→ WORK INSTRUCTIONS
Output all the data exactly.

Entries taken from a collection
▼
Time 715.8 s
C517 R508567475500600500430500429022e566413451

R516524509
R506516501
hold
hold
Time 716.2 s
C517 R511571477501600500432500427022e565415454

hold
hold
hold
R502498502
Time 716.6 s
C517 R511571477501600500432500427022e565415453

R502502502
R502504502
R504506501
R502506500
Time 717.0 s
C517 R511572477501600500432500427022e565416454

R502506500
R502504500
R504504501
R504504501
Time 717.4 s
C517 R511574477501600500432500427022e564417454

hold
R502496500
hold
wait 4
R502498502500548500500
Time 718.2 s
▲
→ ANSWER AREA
Time 715.8 s
C517 R508567475500600500430500429022e566413451

R516524509
R506516501
hold
hold
Time 716.2 s
C517 R511571477501600500432500427022e565415454

hold
hold
hold
R502498502
Time 716.6 s
C517 R511571477501600500432500427022e565415453

R502502502
R502504502
R504506501
R502506500
Time 717.0 s
C517 R511572477501600500432500427022e565416454

R502506500
R502504500
R504504501
R504504501
Time 717.4 s
C517 R511574477501600500432500427022e564417454

hold
R502496500
hold
wait 4
R502498502500548500500
Time 718.2 s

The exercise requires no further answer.